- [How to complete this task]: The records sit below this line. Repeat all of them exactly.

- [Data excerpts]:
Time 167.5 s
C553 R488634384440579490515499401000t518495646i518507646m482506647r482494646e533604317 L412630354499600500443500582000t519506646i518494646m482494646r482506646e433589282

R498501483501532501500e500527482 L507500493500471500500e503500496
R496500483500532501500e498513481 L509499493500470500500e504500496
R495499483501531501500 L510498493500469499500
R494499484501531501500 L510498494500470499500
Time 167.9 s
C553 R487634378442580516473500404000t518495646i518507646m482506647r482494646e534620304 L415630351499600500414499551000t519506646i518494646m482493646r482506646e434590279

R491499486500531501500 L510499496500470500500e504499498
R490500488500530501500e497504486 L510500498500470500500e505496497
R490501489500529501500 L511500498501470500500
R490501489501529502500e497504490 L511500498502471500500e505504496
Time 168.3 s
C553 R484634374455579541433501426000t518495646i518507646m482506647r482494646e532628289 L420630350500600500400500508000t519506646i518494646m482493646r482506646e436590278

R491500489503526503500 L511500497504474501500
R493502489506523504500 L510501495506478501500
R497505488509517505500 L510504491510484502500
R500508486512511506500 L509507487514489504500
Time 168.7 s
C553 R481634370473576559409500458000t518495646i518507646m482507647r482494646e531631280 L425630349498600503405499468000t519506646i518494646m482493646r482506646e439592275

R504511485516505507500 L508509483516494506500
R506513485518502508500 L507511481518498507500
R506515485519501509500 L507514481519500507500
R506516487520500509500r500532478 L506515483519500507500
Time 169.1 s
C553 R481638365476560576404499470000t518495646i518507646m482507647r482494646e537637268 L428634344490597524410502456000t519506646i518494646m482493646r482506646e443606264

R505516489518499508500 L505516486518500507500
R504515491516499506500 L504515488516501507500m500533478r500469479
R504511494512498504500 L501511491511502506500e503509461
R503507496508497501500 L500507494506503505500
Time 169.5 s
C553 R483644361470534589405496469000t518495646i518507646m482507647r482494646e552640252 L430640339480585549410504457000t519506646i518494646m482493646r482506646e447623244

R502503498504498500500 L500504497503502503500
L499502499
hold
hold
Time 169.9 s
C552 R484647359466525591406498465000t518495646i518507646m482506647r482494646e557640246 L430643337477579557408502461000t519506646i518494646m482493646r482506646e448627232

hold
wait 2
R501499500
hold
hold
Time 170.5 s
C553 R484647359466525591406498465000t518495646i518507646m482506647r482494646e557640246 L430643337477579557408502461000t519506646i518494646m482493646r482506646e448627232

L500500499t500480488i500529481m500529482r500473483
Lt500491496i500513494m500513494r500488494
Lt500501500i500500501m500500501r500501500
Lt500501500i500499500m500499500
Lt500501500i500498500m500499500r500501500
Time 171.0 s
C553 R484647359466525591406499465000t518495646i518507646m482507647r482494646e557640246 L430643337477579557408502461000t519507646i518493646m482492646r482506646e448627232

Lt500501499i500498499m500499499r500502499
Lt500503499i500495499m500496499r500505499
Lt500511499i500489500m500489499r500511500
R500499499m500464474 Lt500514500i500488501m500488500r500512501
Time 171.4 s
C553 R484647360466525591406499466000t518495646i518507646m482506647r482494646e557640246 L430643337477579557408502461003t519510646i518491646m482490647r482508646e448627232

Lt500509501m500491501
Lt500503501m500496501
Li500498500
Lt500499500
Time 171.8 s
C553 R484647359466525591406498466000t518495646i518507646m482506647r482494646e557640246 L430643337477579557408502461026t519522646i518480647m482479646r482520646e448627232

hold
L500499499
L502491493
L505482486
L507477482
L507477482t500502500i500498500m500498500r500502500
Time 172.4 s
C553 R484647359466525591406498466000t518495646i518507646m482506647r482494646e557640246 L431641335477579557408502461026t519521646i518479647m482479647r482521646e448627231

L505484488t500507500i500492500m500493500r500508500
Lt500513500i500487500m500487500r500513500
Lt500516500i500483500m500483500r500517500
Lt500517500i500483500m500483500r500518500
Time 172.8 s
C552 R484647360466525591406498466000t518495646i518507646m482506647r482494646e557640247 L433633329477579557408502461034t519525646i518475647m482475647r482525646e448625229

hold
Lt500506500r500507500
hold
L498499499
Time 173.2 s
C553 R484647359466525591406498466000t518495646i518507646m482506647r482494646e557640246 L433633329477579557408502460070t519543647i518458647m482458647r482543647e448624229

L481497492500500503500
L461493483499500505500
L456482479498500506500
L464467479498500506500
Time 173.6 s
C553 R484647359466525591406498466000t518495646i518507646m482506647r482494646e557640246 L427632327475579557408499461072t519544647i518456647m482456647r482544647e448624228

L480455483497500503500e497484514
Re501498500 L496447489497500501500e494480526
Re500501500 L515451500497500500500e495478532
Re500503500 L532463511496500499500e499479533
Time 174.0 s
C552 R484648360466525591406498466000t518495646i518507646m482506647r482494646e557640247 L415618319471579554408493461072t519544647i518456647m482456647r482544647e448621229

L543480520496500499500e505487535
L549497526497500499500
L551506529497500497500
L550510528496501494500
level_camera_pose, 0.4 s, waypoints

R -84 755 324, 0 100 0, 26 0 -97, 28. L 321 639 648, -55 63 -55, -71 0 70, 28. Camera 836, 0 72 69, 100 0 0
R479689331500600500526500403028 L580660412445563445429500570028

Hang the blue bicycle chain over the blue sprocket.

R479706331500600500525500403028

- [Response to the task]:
Time 167.5 s
C553 R488634384440579490515499401000t518495646i518507646m482506647r482494646e533604317 L412630354499600500443500582000t519506646i518494646m482494646r482506646e433589282

R498501483501532501500e500527482 L507500493500471500500e503500496
R496500483500532501500e498513481 L509499493500470500500e504500496
R495499483501531501500 L510498493500469499500
R494499484501531501500 L510498494500470499500
Time 167.9 s
C553 R487634378442580516473500404000t518495646i518507646m482506647r482494646e534620304 L415630351499600500414499551000t519506646i518494646m482493646r482506646e434590279

R491499486500531501500 L510499496500470500500e504499498
R490500488500530501500e497504486 L510500498500470500500e505496497
R490501489500529501500 L511500498501470500500
R490501489501529502500e497504490 L511500498502471500500e505504496
Time 168.3 s
C553 R484634374455579541433501426000t518495646i518507646m482506647r482494646e532628289 L420630350500600500400500508000t519506646i518494646m482493646r482506646e436590278

R491500489503526503500 L511500497504474501500
R493502489506523504500 L510501495506478501500
R497505488509517505500 L510504491510484502500
R500508486512511506500 L509507487514489504500
Time 168.7 s
C553 R481634370473576559409500458000t518495646i518507646m482507647r482494646e531631280 L425630349498600503405499468000t519506646i518494646m482493646r482506646e439592275

R504511485516505507500 L508509483516494506500
R506513485518502508500 L507511481518498507500
R506515485519501509500 L507514481519500507500
R506516487520500509500r500532478 L506515483519500507500
Time 169.1 s
C553 R481638365476560576404499470000t518495646i518507646m482507647r482494646e537637268 L428634344490597524410502456000t519506646i518494646m482493646r482506646e443606264

R505516489518499508500 L505516486518500507500
R504515491516499506500 L504515488516501507500m500533478r500469479
R504511494512498504500 L501511491511502506500e503509461
R503507496508497501500 L500507494506503505500
Time 169.5 s
C553 R483644361470534589405496469000t518495646i518507646m482507647r482494646e552640252 L430640339480585549410504457000t519506646i518494646m482493646r482506646e447623244

R502503498504498500500 L500504497503502503500
L499502499
hold
hold
Time 169.9 s
C552 R484647359466525591406498465000t518495646i518507646m482506647r482494646e557640246 L430643337477579557408502461000t519506646i518494646m482493646r482506646e448627232

hold
wait 2
R501499500
hold
hold
Time 170.5 s
C553 R484647359466525591406498465000t518495646i518507646m482506647r482494646e557640246 L430643337477579557408502461000t519506646i518494646m482493646r482506646e448627232

L500500499t500480488i500529481m500529482r500473483
Lt500491496i500513494m500513494r500488494
Lt500501500i500500501m500500501r500501500
Lt500501500i500499500m500499500
Lt500501500i500498500m500499500r500501500
Time 171.0 s
C553 R484647359466525591406499465000t518495646i518507646m482507647r482494646e557640246 L430643337477579557408502461000t519507646i518493646m482492646r482506646e448627232

Lt500501499i500498499m500499499r500502499
Lt500503499i500495499m500496499r500505499
Lt500511499i500489500m500489499r500511500
R500499499m500464474 Lt500514500i500488501m500488500r500512501
Time 171.4 s
C553 R484647360466525591406499466000t518495646i518507646m482506647r482494646e557640246 L430643337477579557408502461003t519510646i518491646m482490647r482508646e448627232

Lt500509501m500491501
Lt500503501m500496501
Li500498500
Lt500499500
Time 171.8 s
C553 R484647359466525591406498466000t518495646i518507646m482506647r482494646e557640246 L430643337477579557408502461026t519522646i518480647m482479646r482520646e448627232

hold
L500499499
L502491493
L505482486
L507477482
L507477482t500502500i500498500m500498500r500502500
Time 172.4 s
C553 R484647359466525591406498466000t518495646i518507646m482506647r482494646e557640246 L431641335477579557408502461026t519521646i518479647m482479647r482521646e448627231

L505484488t500507500i500492500m500493500r500508500
Lt500513500i500487500m500487500r500513500
Lt500516500i500483500m500483500r500517500
Lt500517500i500483500m500483500r500518500
Time 172.8 s
C552 R484647360466525591406498466000t518495646i518507646m482506647r482494646e557640247 L433633329477579557408502461034t519525646i518475647m482475647r482525646e448625229

hold
Lt500506500r500507500
hold
L498499499
Time 173.2 s
C553 R484647359466525591406498466000t518495646i518507646m482506647r482494646e557640246 L433633329477579557408502460070t519543647i518458647m482458647r482543647e448624229

L481497492500500503500
L461493483499500505500
L456482479498500506500
L464467479498500506500
Time 173.6 s
C553 R484647359466525591406498466000t518495646i518507646m482506647r482494646e557640246 L427632327475579557408499461072t519544647i518456647m482456647r482544647e448624228

L480455483497500503500e497484514
Re501498500 L496447489497500501500e494480526
Re500501500 L515451500497500500500e495478532
Re500503500 L532463511496500499500e499479533
Time 174.0 s
C552 R484648360466525591406498466000t518495646i518507646m482506647r482494646e557640247 L415618319471579554408493461072t519544647i518456647m482456647r482544647e448621229

L543480520496500499500e505487535
L549497526497500499500
L551506529497500497500
L550510528496501494500
level_camera_pose, 0.4 s, waypoints

R -84 755 324, 0 100 0, 26 0 -97, 28. L 321 639 648, -55 63 -55, -71 0 70, 28. Camera 836, 0 72 69, 100 0 0
R479689331500600500526500403028 L580660412445563445429500570028

Hang the blue bicycle chain over the blue sprocket.

R479706331500600500525500403028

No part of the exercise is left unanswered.